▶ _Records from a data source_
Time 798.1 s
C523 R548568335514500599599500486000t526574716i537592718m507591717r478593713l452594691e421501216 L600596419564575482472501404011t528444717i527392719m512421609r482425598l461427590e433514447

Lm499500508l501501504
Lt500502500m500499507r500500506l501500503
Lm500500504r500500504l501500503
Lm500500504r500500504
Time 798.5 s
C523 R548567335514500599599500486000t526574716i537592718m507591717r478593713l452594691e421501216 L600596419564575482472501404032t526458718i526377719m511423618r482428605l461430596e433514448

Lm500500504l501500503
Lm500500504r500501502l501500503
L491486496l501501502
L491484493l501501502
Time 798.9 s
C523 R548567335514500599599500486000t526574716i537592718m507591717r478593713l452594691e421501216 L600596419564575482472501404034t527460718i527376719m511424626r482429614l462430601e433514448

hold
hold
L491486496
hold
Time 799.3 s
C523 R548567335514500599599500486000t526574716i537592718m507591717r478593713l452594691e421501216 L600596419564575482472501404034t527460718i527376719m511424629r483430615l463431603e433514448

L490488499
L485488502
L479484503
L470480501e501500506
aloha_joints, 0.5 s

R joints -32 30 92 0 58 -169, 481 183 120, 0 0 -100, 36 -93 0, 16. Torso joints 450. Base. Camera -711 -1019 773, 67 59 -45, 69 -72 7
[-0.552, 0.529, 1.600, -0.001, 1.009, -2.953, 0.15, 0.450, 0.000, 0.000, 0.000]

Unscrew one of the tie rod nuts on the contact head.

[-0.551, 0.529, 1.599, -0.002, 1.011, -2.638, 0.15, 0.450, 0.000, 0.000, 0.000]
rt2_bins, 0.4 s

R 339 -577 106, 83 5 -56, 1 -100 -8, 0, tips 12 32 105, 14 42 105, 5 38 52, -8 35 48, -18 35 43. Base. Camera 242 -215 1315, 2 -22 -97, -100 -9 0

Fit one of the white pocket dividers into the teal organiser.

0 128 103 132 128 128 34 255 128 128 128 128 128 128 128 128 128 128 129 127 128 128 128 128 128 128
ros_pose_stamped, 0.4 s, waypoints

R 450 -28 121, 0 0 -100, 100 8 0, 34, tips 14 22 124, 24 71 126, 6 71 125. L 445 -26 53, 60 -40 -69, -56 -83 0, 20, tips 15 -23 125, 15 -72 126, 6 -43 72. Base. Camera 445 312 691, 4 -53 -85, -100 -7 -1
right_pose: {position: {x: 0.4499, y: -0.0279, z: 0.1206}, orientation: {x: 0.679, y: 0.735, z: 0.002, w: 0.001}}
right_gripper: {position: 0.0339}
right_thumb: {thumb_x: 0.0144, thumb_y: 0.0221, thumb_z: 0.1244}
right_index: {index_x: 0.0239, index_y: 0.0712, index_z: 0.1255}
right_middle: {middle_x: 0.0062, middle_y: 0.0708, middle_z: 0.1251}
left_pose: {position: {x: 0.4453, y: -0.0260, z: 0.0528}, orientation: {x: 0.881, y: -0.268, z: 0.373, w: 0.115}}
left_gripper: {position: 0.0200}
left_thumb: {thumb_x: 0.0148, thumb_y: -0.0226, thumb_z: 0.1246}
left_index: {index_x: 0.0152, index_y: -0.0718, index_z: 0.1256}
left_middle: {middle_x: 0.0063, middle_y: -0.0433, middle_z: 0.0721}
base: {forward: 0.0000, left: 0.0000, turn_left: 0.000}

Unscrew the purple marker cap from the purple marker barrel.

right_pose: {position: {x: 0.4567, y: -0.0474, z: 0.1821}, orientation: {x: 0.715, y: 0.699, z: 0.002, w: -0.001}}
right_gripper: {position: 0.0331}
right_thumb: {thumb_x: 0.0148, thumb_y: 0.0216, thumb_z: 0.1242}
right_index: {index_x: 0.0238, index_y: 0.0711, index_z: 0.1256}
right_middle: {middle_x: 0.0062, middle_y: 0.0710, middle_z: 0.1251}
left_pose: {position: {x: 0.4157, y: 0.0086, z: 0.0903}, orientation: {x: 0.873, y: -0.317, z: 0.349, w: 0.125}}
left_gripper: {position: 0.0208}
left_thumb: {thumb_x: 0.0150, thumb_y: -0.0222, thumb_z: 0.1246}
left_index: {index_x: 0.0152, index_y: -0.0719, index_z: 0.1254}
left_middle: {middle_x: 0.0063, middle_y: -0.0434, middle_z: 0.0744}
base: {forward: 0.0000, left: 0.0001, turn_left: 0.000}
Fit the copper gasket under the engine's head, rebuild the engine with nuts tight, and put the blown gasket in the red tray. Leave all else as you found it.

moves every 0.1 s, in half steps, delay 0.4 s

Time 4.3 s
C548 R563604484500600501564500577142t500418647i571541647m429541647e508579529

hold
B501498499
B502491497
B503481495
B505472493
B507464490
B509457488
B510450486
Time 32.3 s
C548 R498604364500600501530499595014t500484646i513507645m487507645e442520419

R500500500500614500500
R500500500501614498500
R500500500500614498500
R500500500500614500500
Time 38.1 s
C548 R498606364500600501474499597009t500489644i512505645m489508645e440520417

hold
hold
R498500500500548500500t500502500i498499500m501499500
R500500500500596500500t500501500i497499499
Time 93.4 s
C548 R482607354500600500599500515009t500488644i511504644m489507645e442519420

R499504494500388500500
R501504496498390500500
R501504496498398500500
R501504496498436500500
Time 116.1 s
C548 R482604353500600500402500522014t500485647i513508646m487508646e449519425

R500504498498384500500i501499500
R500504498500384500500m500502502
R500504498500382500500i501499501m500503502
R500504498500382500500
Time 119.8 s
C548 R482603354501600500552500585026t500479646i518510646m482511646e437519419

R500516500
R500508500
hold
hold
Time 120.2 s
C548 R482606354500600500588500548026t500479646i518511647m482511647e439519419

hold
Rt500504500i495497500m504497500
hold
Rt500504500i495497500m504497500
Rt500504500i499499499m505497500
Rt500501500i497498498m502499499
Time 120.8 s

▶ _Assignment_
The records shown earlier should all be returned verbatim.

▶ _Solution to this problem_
Time 798.1 s
C523 R548568335514500599599500486000t526574716i537592718m507591717r478593713l452594691e421501216 L600596419564575482472501404011t528444717i527392719m512421609r482425598l461427590e433514447

Lm499500508l501501504
Lt500502500m500499507r500500506l501500503
Lm500500504r500500504l501500503
Lm500500504r500500504
Time 798.5 s
C523 R548567335514500599599500486000t526574716i537592718m507591717r478593713l452594691e421501216 L600596419564575482472501404032t526458718i526377719m511423618r482428605l461430596e433514448

Lm500500504l501500503
Lm500500504r500501502l501500503
L491486496l501501502
L491484493l501501502
Time 798.9 s
C523 R548567335514500599599500486000t526574716i537592718m507591717r478593713l452594691e421501216 L600596419564575482472501404034t527460718i527376719m511424626r482429614l462430601e433514448

hold
hold
L491486496
hold
Time 799.3 s
C523 R548567335514500599599500486000t526574716i537592718m507591717r478593713l452594691e421501216 L600596419564575482472501404034t527460718i527376719m511424629r483430615l463431603e433514448

L490488499
L485488502
L479484503
L470480501e501500506
aloha_joints, 0.5 s

R joints -32 30 92 0 58 -169, 481 183 120, 0 0 -100, 36 -93 0, 16. Torso joints 450. Base. Camera -711 -1019 773, 67 59 -45, 69 -72 7
[-0.552, 0.529, 1.600, -0.001, 1.009, -2.953, 0.15, 0.450, 0.000, 0.000, 0.000]

Unscrew one of the tie rod nuts on the contact head.

[-0.551, 0.529, 1.599, -0.002, 1.011, -2.638, 0.15, 0.450, 0.000, 0.000, 0.000]
rt2_bins, 0.4 s

R 339 -577 106, 83 5 -56, 1 -100 -8, 0, tips 12 32 105, 14 42 105, 5 38 52, -8 35 48, -18 35 43. Base. Camera 242 -215 1315, 2 -22 -97, -100 -9 0

Fit one of the white pocket dividers into the teal organiser.

0 128 103 132 128 128 34 255 128 128 128 128 128 128 128 128 128 128 129 127 128 128 128 128 128 128
ros_pose_stamped, 0.4 s, waypoints

R 450 -28 121, 0 0 -100, 100 8 0, 34, tips 14 22 124, 24 71 126, 6 71 125. L 445 -26 53, 60 -40 -69, -56 -83 0, 20, tips 15 -23 125, 15 -72 126, 6 -43 72. Base. Camera 445 312 691, 4 -53 -85, -100 -7 -1
right_pose: {position: {x: 0.4499, y: -0.0279, z: 0.1206}, orientation: {x: 0.679, y: 0.735, z: 0.002, w: 0.001}}
right_gripper: {position: 0.0339}
right_thumb: {thumb_x: 0.0144, thumb_y: 0.0221, thumb_z: 0.1244}
right_index: {index_x: 0.0239, index_y: 0.0712, index_z: 0.1255}
right_middle: {middle_x: 0.0062, middle_y: 0.0708, middle_z: 0.1251}
left_pose: {position: {x: 0.4453, y: -0.0260, z: 0.0528}, orientation: {x: 0.881, y: -0.268, z: 0.373, w: 0.115}}
left_gripper: {position: 0.0200}
left_thumb: {thumb_x: 0.0148, thumb_y: -0.0226, thumb_z: 0.1246}
left_index: {index_x: 0.0152, index_y: -0.0718, index_z: 0.1256}
left_middle: {middle_x: 0.0063, middle_y: -0.0433, middle_z: 0.0721}
base: {forward: 0.0000, left: 0.0000, turn_left: 0.000}

Unscrew the purple marker cap from the purple marker barrel.

right_pose: {position: {x: 0.4567, y: -0.0474, z: 0.1821}, orientation: {x: 0.715, y: 0.699, z: 0.002, w: -0.001}}
right_gripper: {position: 0.0331}
right_thumb: {thumb_x: 0.0148, thumb_y: 0.0216, thumb_z: 0.1242}
right_index: {index_x: 0.0238, index_y: 0.0711, index_z: 0.1256}
right_middle: {middle_x: 0.0062, middle_y: 0.0710, middle_z: 0.1251}
left_pose: {position: {x: 0.4157, y: 0.0086, z: 0.0903}, orientation: {x: 0.873, y: -0.317, z: 0.349, w: 0.125}}
left_gripper: {position: 0.0208}
left_thumb: {thumb_x: 0.0150, thumb_y: -0.0222, thumb_z: 0.1246}
left_index: {index_x: 0.0152, index_y: -0.0719, index_z: 0.1254}
left_middle: {middle_x: 0.0063, middle_y: -0.0434, middle_z: 0.0744}
base: {forward: 0.0000, left: 0.0001, turn_left: 0.000}
Fit the copper gasket under the engine's head, rebuild the engine with nuts tight, and put the blown gasket in the red tray. Leave all else as you found it.

moves every 0.1 s, in half steps, delay 0.4 s

Time 4.3 s
C548 R563604484500600501564500577142t500418647i571541647m429541647e508579529

hold
B501498499
B502491497
B503481495
B505472493
B507464490
B509457488
B510450486
Time 32.3 s
C548 R498604364500600501530499595014t500484646i513507645m487507645e442520419

R500500500500614500500
R500500500501614498500
R500500500500614498500
R500500500500614500500
Time 38.1 s
C548 R498606364500600501474499597009t500489644i512505645m489508645e440520417

hold
hold
R498500500500548500500t500502500i498499500m501499500
R500500500500596500500t500501500i497499499
Time 93.4 s
C548 R482607354500600500599500515009t500488644i511504644m489507645e442519420

R499504494500388500500
R501504496498390500500
R501504496498398500500
R501504496498436500500
Time 116.1 s
C548 R482604353500600500402500522014t500485647i513508646m487508646e449519425

R500504498498384500500i501499500
R500504498500384500500m500502502
R500504498500382500500i501499501m500503502
R500504498500382500500
Time 119.8 s
C548 R482603354501600500552500585026t500479646i518510646m482511646e437519419

R500516500
R500508500
hold
hold
Time 120.2 s
C548 R482606354500600500588500548026t500479646i518511647m482511647e439519419

hold
Rt500504500i495497500m504497500
hold
Rt500504500i495497500m504497500
Rt500504500i499499499m505497500
Rt500501500i497498498m502499499
Time 120.8 s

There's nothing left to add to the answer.